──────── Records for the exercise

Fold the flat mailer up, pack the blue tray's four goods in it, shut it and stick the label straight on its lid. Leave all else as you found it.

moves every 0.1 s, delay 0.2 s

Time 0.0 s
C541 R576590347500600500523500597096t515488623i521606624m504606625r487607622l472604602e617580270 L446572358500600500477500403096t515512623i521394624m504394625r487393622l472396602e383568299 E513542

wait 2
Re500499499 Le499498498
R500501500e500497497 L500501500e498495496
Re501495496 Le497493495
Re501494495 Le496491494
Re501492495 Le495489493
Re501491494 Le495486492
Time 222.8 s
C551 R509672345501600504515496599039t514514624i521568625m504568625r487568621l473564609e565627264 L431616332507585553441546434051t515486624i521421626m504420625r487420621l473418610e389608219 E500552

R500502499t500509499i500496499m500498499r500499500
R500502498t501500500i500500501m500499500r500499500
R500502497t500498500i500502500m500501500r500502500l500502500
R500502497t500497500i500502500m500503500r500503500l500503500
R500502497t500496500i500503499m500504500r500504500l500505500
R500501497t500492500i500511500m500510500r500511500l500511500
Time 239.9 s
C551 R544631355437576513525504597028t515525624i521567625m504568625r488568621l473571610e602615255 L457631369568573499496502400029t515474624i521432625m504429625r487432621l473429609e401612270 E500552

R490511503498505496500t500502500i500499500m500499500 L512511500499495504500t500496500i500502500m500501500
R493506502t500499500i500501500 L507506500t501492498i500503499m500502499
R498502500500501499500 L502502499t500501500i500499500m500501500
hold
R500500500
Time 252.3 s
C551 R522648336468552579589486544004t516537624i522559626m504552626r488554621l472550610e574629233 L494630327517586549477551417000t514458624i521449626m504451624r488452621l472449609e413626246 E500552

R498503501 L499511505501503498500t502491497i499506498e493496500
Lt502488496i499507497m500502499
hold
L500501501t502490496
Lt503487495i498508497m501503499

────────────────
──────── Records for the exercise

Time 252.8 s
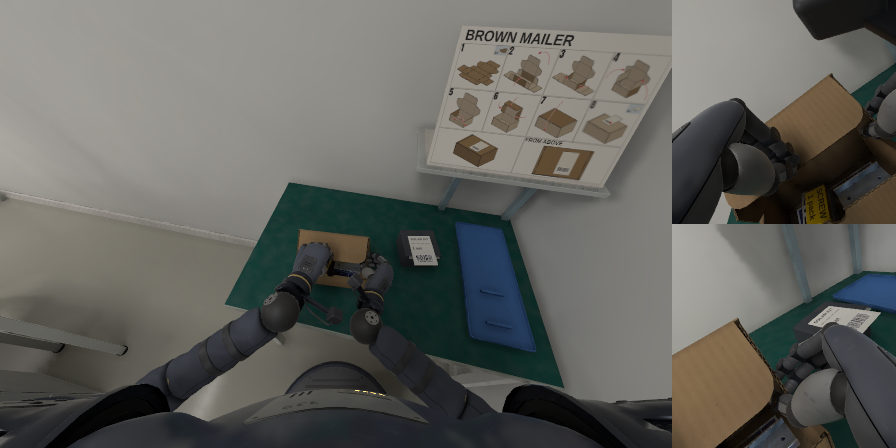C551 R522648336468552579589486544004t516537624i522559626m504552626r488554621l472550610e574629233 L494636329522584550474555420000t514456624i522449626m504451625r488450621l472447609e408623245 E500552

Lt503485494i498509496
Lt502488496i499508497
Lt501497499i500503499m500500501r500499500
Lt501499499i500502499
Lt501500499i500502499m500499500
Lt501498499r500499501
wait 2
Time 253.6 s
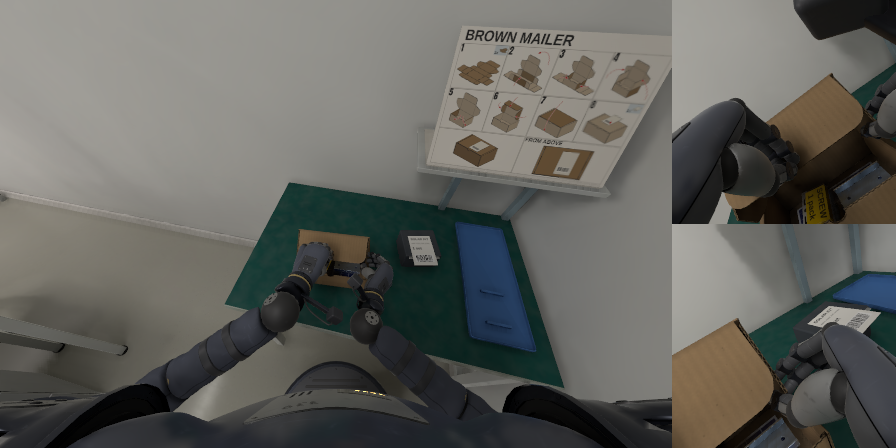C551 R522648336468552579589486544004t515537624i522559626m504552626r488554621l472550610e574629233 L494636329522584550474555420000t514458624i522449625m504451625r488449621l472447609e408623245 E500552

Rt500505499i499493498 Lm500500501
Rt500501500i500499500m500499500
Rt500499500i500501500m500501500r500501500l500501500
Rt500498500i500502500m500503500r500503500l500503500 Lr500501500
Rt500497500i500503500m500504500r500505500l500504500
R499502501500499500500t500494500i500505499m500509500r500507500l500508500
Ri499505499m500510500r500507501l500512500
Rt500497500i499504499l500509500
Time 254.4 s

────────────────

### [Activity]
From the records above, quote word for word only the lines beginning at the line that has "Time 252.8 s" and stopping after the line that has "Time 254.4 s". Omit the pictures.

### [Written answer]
Time 252.8 s
C551 R522648336468552579589486544004t516537624i522559626m504552626r488554621l472550610e574629233 L494636329522584550474555420000t514456624i522449626m504451625r488450621l472447609e408623245 E500552

Lt503485494i498509496
Lt502488496i499508497
Lt501497499i500503499m500500501r500499500
Lt501499499i500502499
Lt501500499i500502499m500499500
Lt501498499r500499501
wait 2
Time 253.6 s
C551 R522648336468552579589486544004t515537624i522559626m504552626r488554621l472550610e574629233 L494636329522584550474555420000t514458624i522449625m504451625r488449621l472447609e408623245 E500552

Rt500505499i499493498 Lm500500501
Rt500501500i500499500m500499500
Rt500499500i500501500m500501500r500501500l500501500
Rt500498500i500502500m500503500r500503500l500503500 Lr500501500
Rt500497500i500503500m500504500r500505500l500504500
R499502501500499500500t500494500i500505499m500509500r500507500l500508500
Ri499505499m500510500r500507501l500512500
Rt500497500i499504499l500509500
Time 254.4 s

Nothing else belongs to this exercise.